One of the audience members raised the question of confidentiality concerns across agencies. They were also interested in whether or not confidentiality was a concern within agencies. Goerge pointed out that one of the best ways to relieve confidentiality concerns was to emphasize the fact that the data will only be presented in an aggregate format, say in groups of 5 or more individuals, and will not be used for case management. He said that he was not aware of any confidentiality breeches and that because of concerns for confidentiality, some information, such as birthdates, might be excluded from datasets. He also described security procedures to restrict access to data.

Goerge offered examples of agencies that have little trouble acquiring outside data. Child support was the best example of a agency that has been granted access to almost all data by the legislature. Children in foster care are Medicaid eligible so child welfare agencies are granted access to their Medicaid claims data. Child welfare and TANF agencies regularly exchange data in order to determine IV-A funding eligibility.

Updating. To be useful, warehoused data must be unduplicated and up to date. Illinois updates its data warehouse monthly. The decision of how often to update is critical to the effort it takes to maintain the data warehouse.

Geographic identifiers. An audience member asked if the address is used to link records. Goerge said not usually used unless one knows that the address is from the current time period. He added, however, that having some piece of geographic data--such as a county code--improves the quality of the match. To do more small area data analysis, data are geocoded.

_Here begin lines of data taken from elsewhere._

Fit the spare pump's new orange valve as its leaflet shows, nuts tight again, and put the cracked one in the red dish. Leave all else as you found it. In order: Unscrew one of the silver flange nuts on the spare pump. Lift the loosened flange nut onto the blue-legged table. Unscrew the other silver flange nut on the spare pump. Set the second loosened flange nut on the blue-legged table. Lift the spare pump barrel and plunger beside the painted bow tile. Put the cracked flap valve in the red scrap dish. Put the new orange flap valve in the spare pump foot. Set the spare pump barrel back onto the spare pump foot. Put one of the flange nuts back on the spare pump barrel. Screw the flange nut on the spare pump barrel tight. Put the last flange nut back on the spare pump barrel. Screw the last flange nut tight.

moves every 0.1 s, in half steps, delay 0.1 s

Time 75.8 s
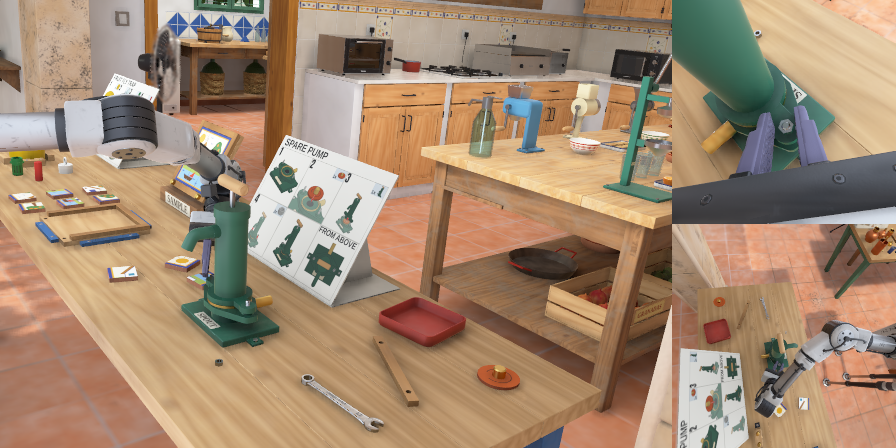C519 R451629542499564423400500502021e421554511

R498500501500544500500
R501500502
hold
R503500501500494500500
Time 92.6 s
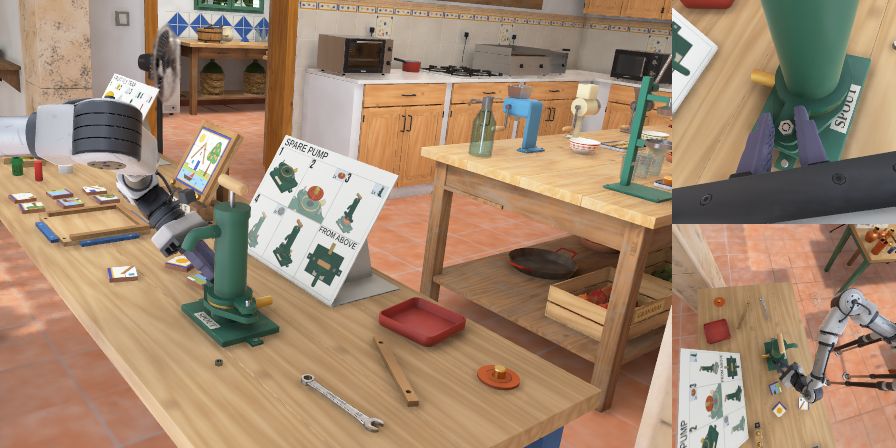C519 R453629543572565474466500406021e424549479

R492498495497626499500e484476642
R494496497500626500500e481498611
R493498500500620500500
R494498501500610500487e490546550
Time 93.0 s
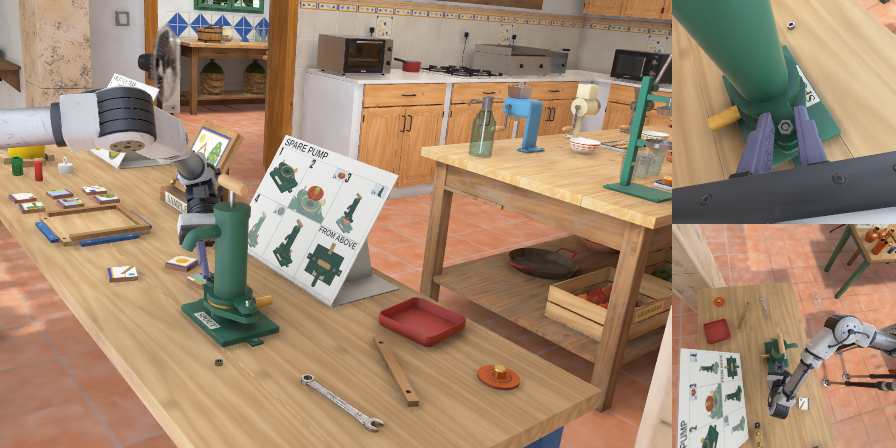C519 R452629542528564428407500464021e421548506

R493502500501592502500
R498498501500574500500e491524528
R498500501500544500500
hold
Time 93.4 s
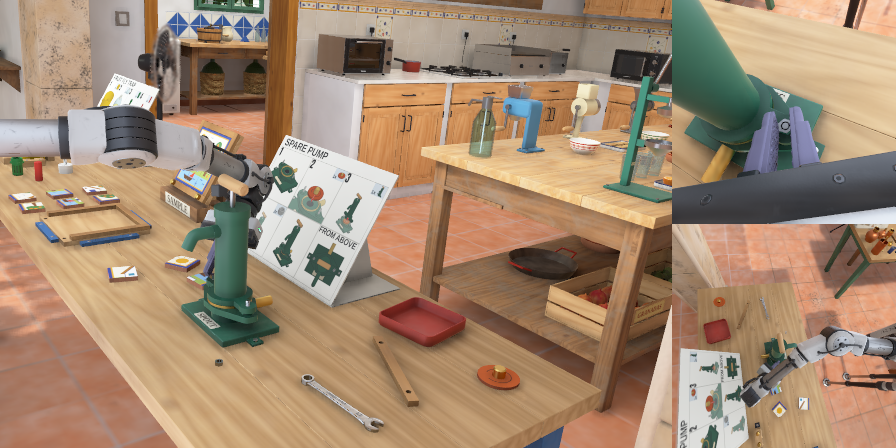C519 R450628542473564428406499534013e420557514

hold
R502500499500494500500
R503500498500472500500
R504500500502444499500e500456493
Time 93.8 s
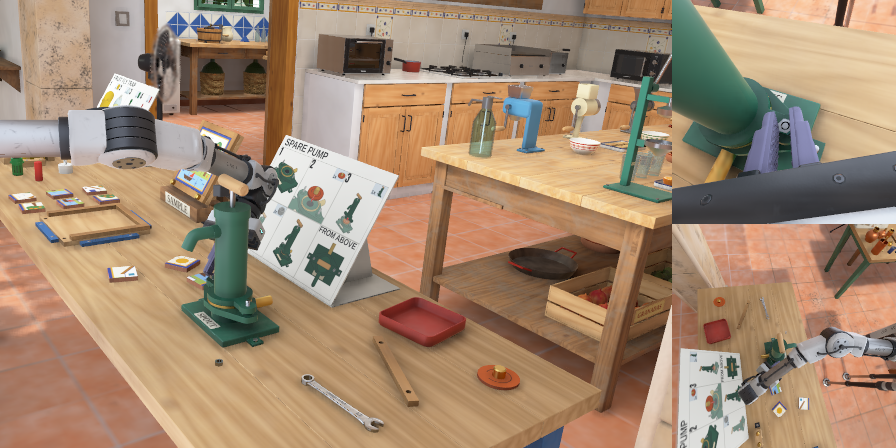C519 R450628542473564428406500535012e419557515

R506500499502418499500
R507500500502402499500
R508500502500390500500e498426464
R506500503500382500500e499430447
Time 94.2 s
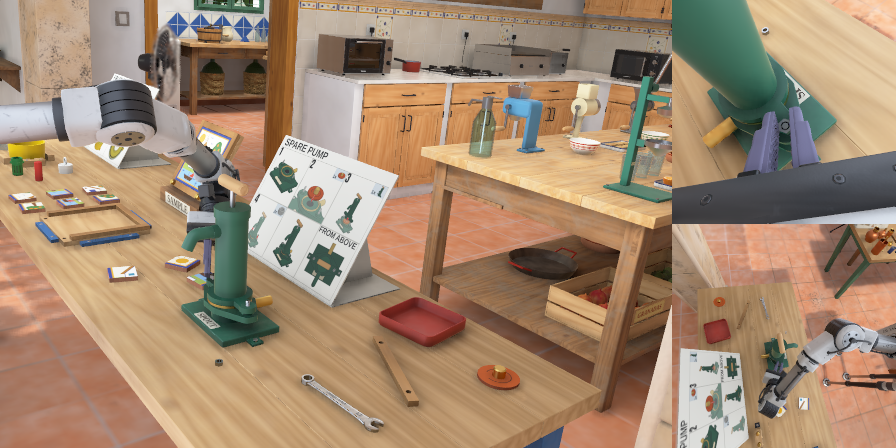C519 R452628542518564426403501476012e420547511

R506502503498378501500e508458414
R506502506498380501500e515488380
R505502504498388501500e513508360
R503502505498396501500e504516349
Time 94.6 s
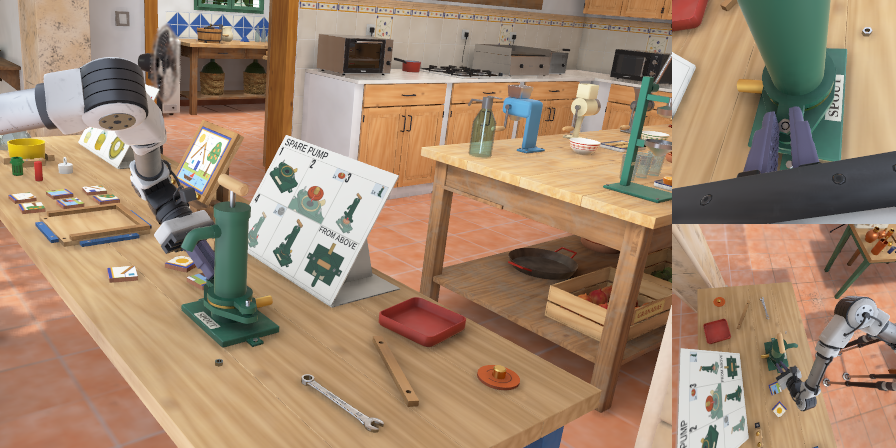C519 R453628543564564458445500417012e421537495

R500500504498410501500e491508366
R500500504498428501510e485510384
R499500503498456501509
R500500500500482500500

Standardization. Standardization is required across databases and how to standardize service events is a major issue. The standardization process involves reconciling the master index and the events across the data warehouse and resolving all inconsistencies before analysis.

Efficiency. Efficient information storage requires information to be stored once in the data warehouse. A second key to efficiency is linking events. For example, within a master index, we want to know then relationship between individuals. A link table that presents the relationship between pairs of individuals would significantly boost efficiency. Linking individuals or events and storing that data in link files is a good way to make queries more efficient.


A data warehouse is a good way to deliver information to the users and to store information safely. It provides end users with a single data model and a query language. Goerge said that Florida and Ohio had two of the largest data warehousing efforts that he knew of. He pointed out that, in response to welfare reform, many states were interested in linking their TANF and child welfare system data in order to measure the effect of welfare reform on the child welfare system. Many data warehouses are designed specifically for this research. Regarding standardization of database formats, the audience and Goerge pointed out that there is no national center for social program statistics unlike the areas of health and education. It was thought that a national center would benefit the standardization of data definitions and the development of data warehouses.